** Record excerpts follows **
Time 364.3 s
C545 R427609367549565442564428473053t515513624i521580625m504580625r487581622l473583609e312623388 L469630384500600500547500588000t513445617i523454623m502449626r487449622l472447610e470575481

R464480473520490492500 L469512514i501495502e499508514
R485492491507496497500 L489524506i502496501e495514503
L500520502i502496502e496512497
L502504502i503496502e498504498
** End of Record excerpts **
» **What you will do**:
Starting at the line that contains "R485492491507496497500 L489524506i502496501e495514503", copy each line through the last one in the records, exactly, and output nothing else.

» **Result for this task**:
R485492491507496497500 L489524506i502496501e495514503
L500520502i502496502e496512497
L502504502i503496502e498504498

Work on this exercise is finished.